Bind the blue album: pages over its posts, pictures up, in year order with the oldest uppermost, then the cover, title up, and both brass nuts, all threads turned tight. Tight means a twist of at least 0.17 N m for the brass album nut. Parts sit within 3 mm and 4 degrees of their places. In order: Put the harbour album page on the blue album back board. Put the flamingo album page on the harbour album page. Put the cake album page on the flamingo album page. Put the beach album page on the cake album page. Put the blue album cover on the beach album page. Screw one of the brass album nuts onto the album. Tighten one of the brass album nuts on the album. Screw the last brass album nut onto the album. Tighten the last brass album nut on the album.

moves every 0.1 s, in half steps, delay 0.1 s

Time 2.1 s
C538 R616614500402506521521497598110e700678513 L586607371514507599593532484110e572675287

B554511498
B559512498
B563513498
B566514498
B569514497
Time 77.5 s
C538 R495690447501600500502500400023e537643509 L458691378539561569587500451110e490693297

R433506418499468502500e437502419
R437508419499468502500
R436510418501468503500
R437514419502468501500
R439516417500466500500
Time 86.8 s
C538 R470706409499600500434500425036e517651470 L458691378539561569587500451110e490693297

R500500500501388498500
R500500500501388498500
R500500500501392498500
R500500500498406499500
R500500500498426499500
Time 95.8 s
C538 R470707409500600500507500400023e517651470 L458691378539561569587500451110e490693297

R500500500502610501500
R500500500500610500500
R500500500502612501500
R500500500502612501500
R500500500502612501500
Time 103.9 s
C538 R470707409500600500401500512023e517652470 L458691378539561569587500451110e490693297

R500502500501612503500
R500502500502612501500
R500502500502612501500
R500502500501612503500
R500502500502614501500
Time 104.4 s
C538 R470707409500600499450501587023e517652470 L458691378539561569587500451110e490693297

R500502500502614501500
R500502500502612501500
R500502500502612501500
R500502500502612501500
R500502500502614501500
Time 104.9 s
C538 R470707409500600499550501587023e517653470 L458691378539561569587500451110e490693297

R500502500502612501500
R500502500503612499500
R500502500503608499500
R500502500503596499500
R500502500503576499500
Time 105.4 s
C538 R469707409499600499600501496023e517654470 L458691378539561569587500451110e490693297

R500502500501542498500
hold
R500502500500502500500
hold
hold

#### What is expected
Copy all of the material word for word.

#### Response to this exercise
Bind the blue album: pages over its posts, pictures up, in year order with the oldest uppermost, then the cover, title up, and both brass nuts, all threads turned tight. Tight means a twist of at least 0.17 N m for the brass album nut. Parts sit within 3 mm and 4 degrees of their places. In order: Put the harbour album page on the blue album back board. Put the flamingo album page on the harbour album page. Put the cake album page on the flamingo album page. Put the beach album page on the cake album page. Put the blue album cover on the beach album page. Screw one of the brass album nuts onto the album. Tighten one of the brass album nuts on the album. Screw the last brass album nut onto the album. Tighten the last brass album nut on the album.

moves every 0.1 s, in half steps, delay 0.1 s

Time 2.1 s
C538 R616614500402506521521497598110e700678513 L586607371514507599593532484110e572675287

B554511498
B559512498
B563513498
B566514498
B569514497
Time 77.5 s
C538 R495690447501600500502500400023e537643509 L458691378539561569587500451110e490693297

R433506418499468502500e437502419
R437508419499468502500
R436510418501468503500
R437514419502468501500
R439516417500466500500
Time 86.8 s
C538 R470706409499600500434500425036e517651470 L458691378539561569587500451110e490693297

R500500500501388498500
R500500500501388498500
R500500500501392498500
R500500500498406499500
R500500500498426499500
Time 95.8 s
C538 R470707409500600500507500400023e517651470 L458691378539561569587500451110e490693297

R500500500502610501500
R500500500500610500500
R500500500502612501500
R500500500502612501500
R500500500502612501500
Time 103.9 s
C538 R470707409500600500401500512023e517652470 L458691378539561569587500451110e490693297

R500502500501612503500
R500502500502612501500
R500502500502612501500
R500502500501612503500
R500502500502614501500
Time 104.4 s
C538 R470707409500600499450501587023e517652470 L458691378539561569587500451110e490693297

R500502500502614501500
R500502500502612501500
R500502500502612501500
R500502500502612501500
R500502500502614501500
Time 104.9 s
C538 R470707409500600499550501587023e517653470 L458691378539561569587500451110e490693297

R500502500502612501500
R500502500503612499500
R500502500503608499500
R500502500503596499500
R500502500503576499500
Time 105.4 s
C538 R469707409499600499600501496023e517654470 L458691378539561569587500451110e490693297

R500502500501542498500
hold
R500502500500502500500
hold
hold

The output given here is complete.